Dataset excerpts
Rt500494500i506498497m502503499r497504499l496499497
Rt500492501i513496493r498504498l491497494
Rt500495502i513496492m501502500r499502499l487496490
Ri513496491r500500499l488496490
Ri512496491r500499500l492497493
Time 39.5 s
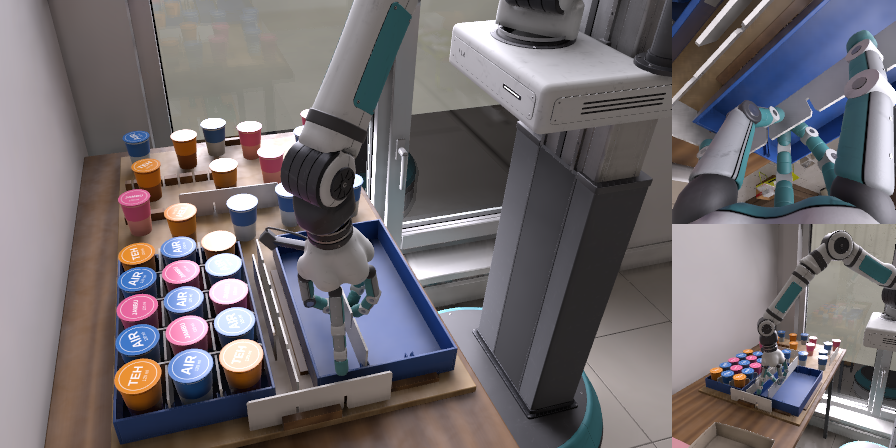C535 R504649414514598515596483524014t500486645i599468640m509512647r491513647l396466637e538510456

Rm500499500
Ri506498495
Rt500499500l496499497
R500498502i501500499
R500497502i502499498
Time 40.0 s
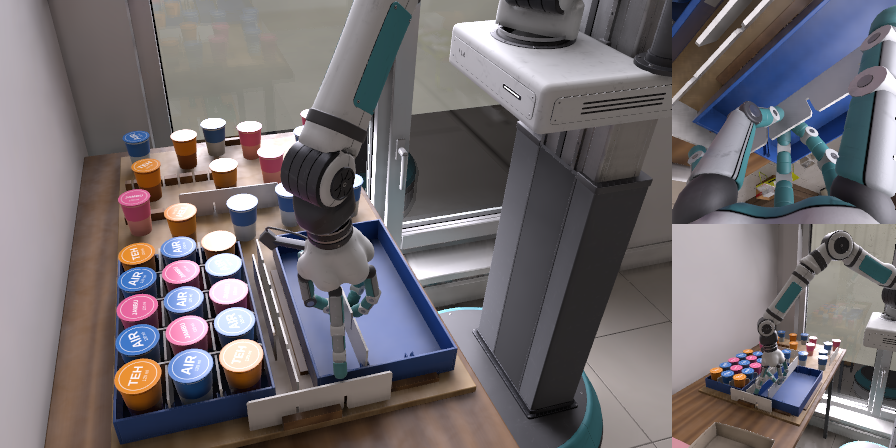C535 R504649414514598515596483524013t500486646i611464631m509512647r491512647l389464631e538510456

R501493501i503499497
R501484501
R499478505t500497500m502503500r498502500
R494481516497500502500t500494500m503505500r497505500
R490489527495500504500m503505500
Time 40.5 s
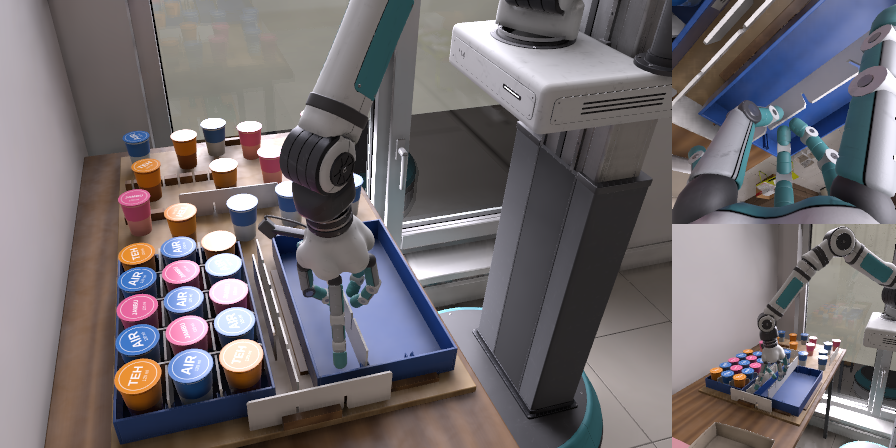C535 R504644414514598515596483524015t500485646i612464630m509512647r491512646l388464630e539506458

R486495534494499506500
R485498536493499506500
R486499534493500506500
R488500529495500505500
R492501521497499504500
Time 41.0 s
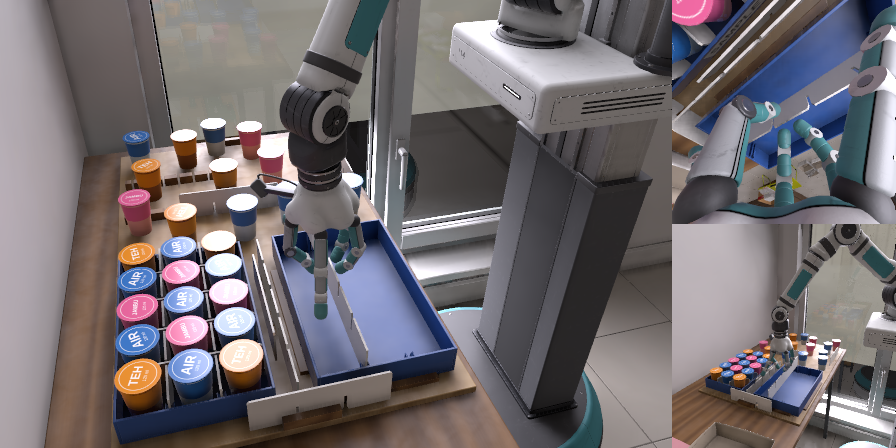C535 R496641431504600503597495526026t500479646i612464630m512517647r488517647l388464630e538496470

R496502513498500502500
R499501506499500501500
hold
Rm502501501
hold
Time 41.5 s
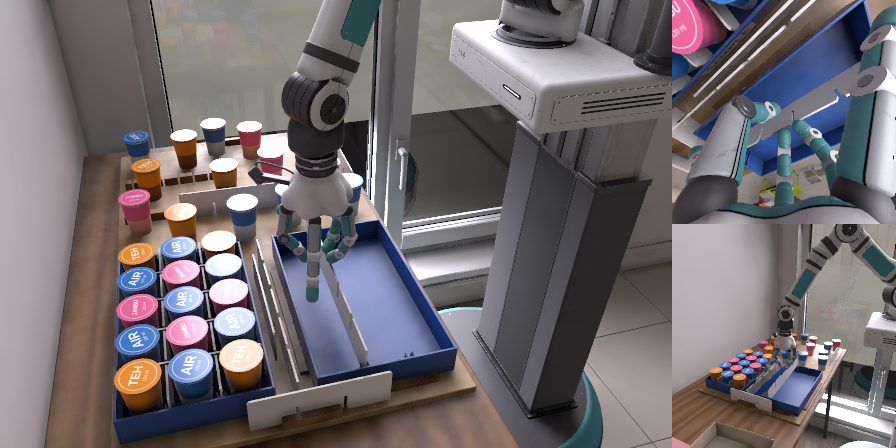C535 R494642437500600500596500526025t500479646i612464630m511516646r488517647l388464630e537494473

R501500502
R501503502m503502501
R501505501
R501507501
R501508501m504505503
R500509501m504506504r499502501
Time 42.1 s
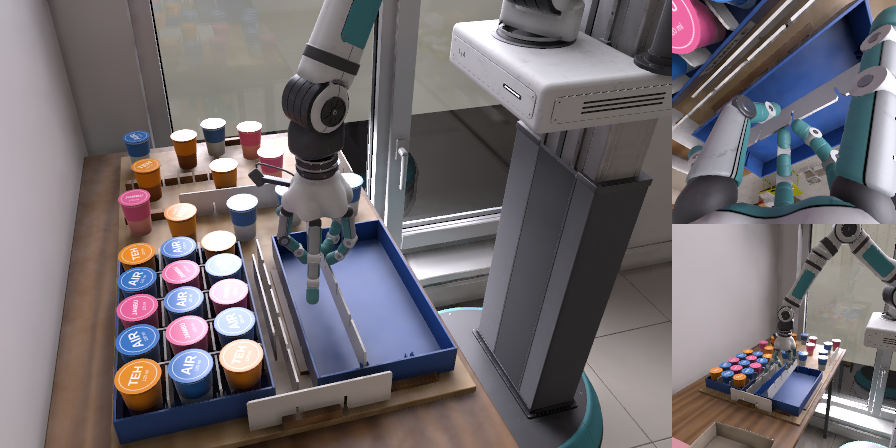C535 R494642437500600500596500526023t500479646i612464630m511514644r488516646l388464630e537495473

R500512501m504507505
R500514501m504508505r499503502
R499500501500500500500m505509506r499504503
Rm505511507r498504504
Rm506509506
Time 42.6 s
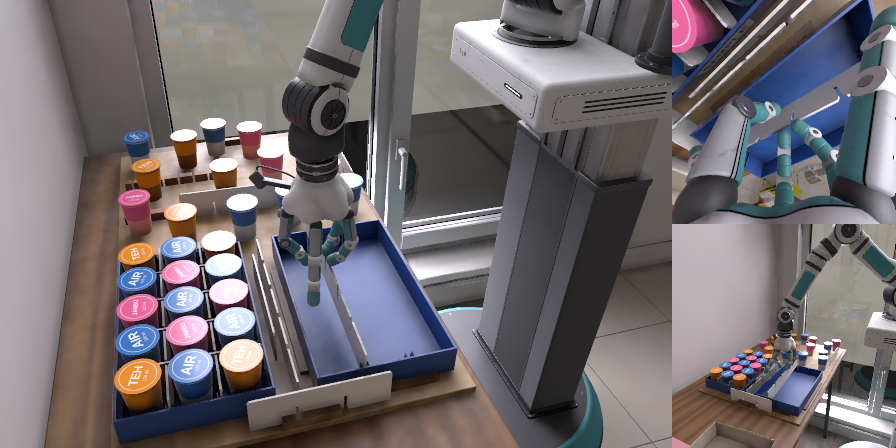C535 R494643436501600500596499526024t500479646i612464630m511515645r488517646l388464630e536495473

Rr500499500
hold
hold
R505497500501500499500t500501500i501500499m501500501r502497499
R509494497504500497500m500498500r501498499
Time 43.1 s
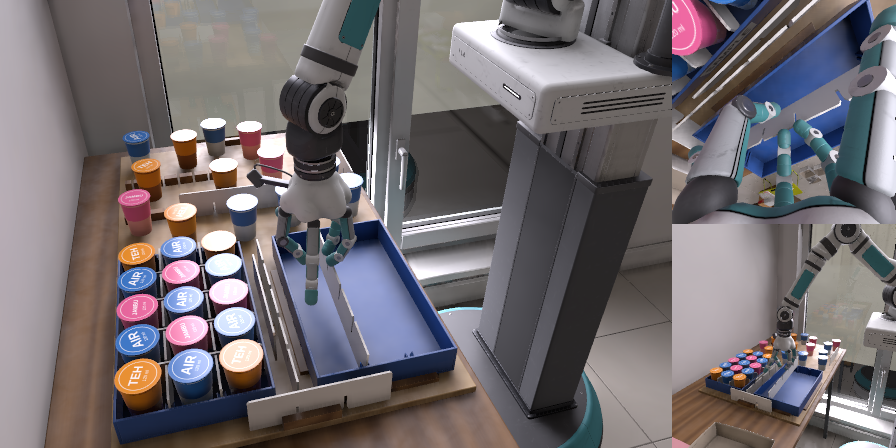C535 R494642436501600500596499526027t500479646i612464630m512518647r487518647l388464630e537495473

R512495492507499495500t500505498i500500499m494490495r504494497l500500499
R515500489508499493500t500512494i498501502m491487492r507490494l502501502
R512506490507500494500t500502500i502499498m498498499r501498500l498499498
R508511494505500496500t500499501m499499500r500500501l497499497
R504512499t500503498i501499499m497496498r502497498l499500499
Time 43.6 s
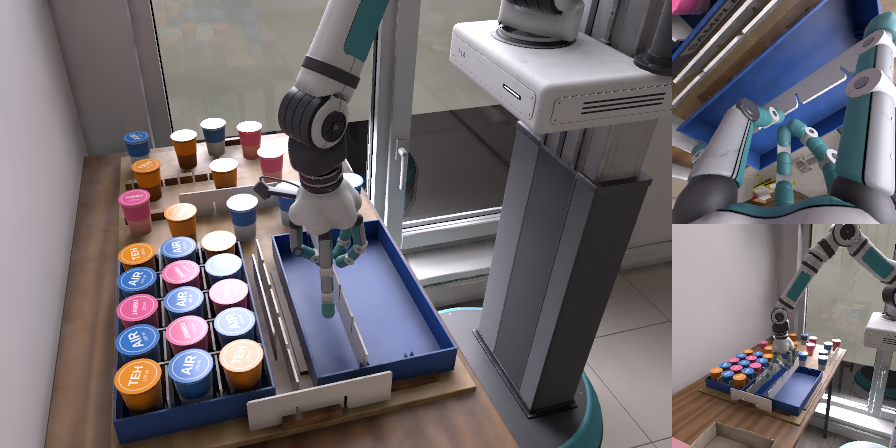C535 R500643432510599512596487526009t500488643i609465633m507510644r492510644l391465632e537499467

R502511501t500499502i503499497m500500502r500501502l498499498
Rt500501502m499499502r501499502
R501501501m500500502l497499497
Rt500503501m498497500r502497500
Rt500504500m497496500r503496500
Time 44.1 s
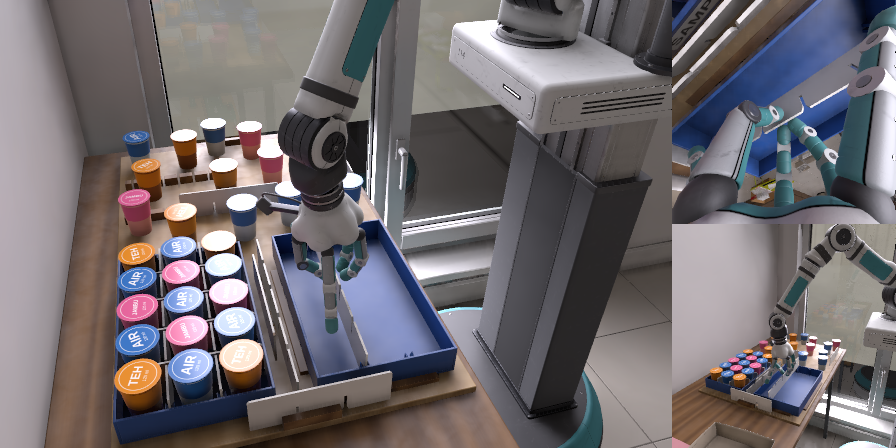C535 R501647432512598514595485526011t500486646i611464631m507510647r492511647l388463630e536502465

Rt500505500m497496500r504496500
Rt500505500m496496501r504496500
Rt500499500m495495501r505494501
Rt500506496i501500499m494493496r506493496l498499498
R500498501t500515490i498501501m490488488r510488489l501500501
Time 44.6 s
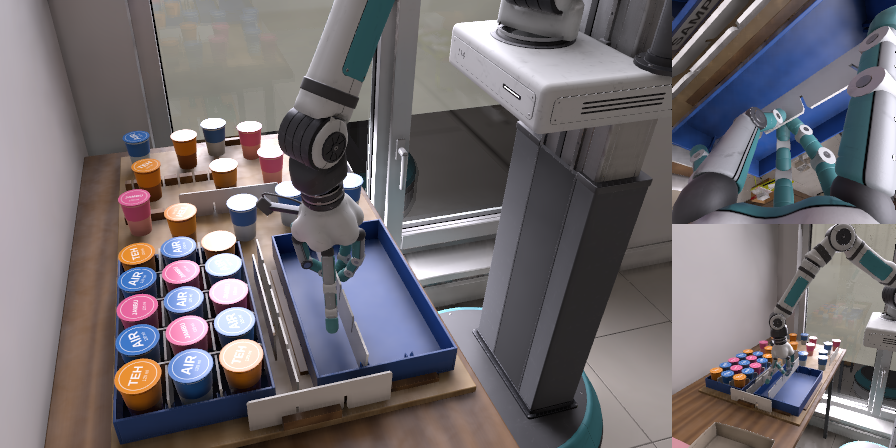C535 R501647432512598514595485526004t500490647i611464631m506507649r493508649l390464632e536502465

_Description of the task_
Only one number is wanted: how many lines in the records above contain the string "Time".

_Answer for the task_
11